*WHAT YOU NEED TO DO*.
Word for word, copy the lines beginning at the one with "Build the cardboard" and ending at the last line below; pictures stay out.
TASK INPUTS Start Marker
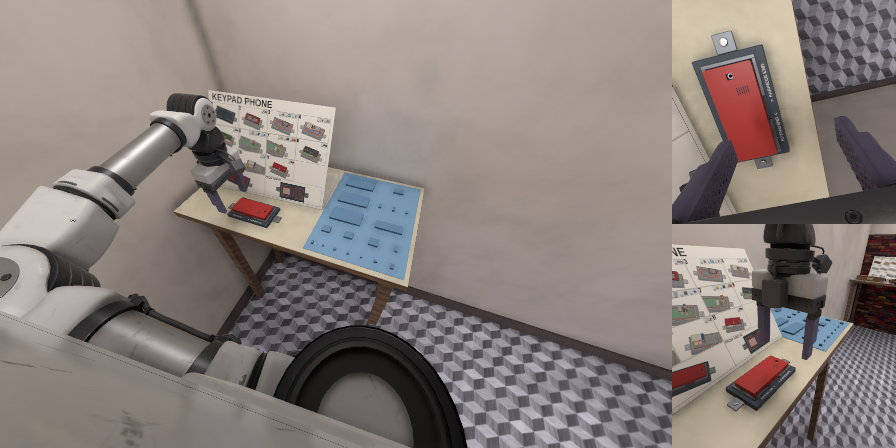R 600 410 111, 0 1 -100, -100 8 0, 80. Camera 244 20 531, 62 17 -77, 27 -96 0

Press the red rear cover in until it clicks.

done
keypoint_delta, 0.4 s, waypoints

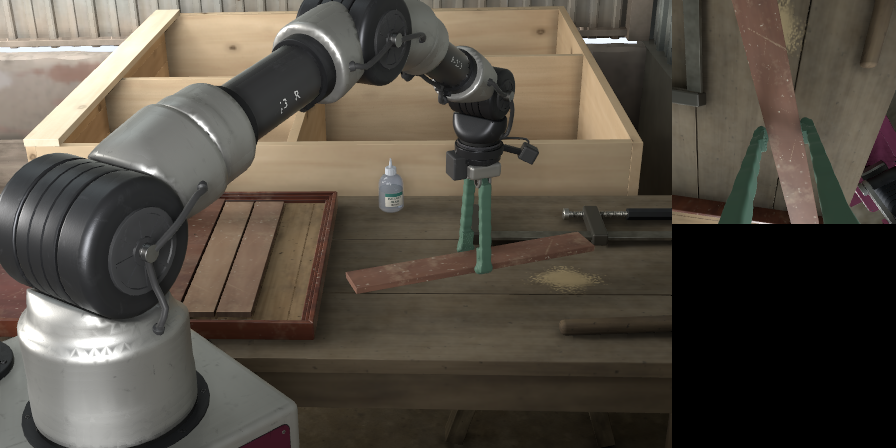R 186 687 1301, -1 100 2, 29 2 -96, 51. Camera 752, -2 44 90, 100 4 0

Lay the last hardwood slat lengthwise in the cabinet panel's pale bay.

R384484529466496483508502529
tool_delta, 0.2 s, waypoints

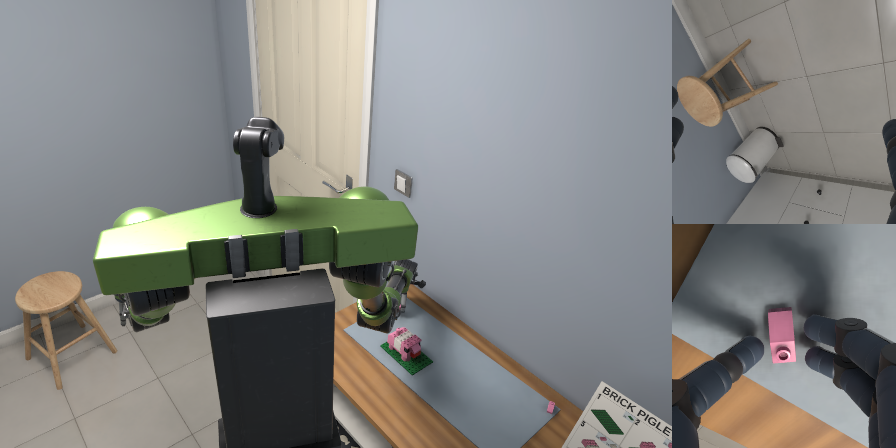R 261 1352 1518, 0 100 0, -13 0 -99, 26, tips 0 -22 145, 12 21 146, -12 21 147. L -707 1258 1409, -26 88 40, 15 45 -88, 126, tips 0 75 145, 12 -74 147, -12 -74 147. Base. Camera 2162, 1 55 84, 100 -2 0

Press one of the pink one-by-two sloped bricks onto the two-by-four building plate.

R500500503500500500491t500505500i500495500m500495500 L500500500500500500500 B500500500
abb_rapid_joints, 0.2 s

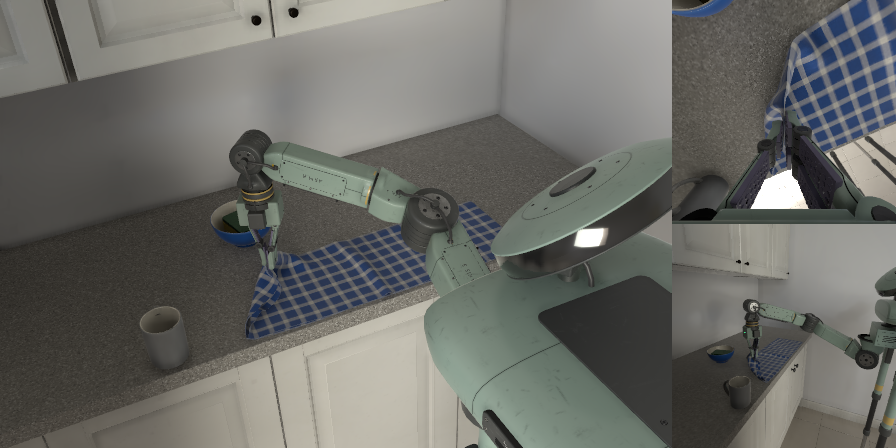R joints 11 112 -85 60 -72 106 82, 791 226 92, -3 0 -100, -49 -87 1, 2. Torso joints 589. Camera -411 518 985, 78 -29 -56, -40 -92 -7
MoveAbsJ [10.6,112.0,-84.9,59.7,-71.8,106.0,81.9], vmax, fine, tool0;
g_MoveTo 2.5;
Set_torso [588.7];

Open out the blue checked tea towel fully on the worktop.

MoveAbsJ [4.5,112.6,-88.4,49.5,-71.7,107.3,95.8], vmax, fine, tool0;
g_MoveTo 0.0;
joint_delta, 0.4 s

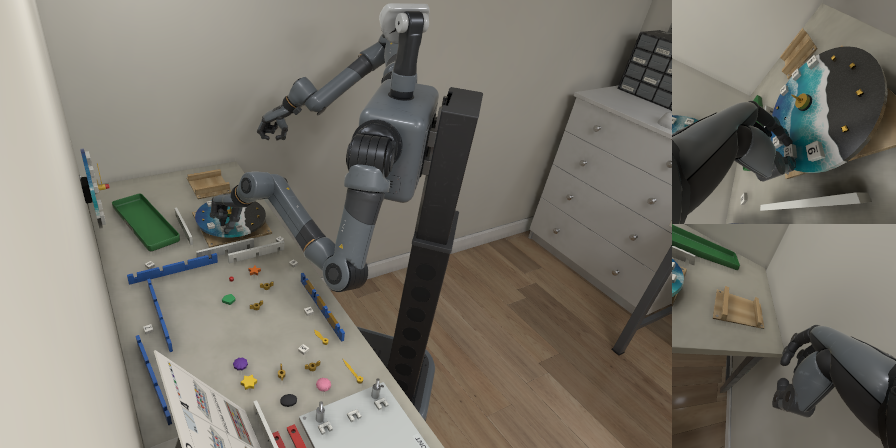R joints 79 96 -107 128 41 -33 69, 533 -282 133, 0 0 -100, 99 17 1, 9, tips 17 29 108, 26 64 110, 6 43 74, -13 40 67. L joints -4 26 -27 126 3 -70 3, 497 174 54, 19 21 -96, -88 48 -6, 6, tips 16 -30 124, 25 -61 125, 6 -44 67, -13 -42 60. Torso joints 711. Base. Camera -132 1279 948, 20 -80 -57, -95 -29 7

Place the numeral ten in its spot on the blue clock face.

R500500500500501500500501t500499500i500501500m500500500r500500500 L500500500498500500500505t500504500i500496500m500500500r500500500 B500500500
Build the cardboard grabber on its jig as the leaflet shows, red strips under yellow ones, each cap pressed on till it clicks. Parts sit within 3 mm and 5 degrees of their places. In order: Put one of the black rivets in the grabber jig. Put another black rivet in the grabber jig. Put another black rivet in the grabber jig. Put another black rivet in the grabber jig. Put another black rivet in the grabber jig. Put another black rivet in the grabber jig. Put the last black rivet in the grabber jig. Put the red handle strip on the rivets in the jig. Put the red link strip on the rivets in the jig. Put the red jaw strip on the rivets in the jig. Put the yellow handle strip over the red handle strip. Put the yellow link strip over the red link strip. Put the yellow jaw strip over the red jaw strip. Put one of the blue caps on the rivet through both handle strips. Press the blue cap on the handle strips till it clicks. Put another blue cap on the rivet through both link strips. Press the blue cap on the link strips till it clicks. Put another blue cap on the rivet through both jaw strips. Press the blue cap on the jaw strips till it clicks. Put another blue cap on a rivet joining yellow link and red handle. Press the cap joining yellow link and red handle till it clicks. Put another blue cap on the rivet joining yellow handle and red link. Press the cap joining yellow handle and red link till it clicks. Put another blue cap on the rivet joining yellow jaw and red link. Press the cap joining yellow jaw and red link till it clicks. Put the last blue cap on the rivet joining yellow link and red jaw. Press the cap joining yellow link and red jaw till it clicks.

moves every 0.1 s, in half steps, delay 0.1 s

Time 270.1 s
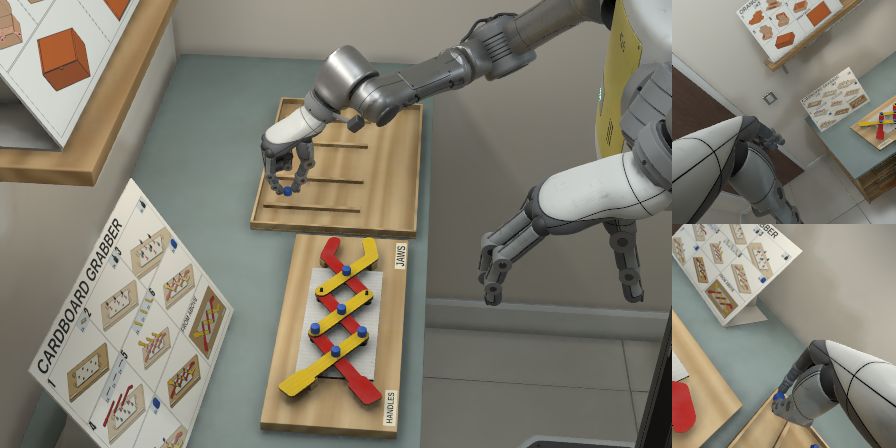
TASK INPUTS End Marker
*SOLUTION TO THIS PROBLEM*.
Build the cardboard grabber on its jig as the leaflet shows, red strips under yellow ones, each cap pressed on till it clicks. Parts sit within 3 mm and 5 degrees of their places. In order: Put one of the black rivets in the grabber jig. Put another black rivet in the grabber jig. Put another black rivet in the grabber jig. Put another black rivet in the grabber jig. Put another black rivet in the grabber jig. Put another black rivet in the grabber jig. Put the last black rivet in the grabber jig. Put the red handle strip on the rivets in the jig. Put the red link strip on the rivets in the jig. Put the red jaw strip on the rivets in the jig. Put the yellow handle strip over the red handle strip. Put the yellow link strip over the red link strip. Put the yellow jaw strip over the red jaw strip. Put one of the blue caps on the rivet through both handle strips. Press the blue cap on the handle strips till it clicks. Put another blue cap on the rivet through both link strips. Press the blue cap on the link strips till it clicks. Put another blue cap on the rivet through both jaw strips. Press the blue cap on the jaw strips till it clicks. Put another blue cap on a rivet joining yellow link and red handle. Press the cap joining yellow link and red handle till it clicks. Put another blue cap on the rivet joining yellow handle and red link. Press the cap joining yellow handle and red link till it clicks. Put another blue cap on the rivet joining yellow jaw and red link. Press the cap joining yellow jaw and red link till it clicks. Put the last blue cap on the rivet joining yellow link and red jaw. Press the cap joining yellow link and red jaw till it clicks.

moves every 0.1 s, in half steps, delay 0.1 s

Time 270.1 s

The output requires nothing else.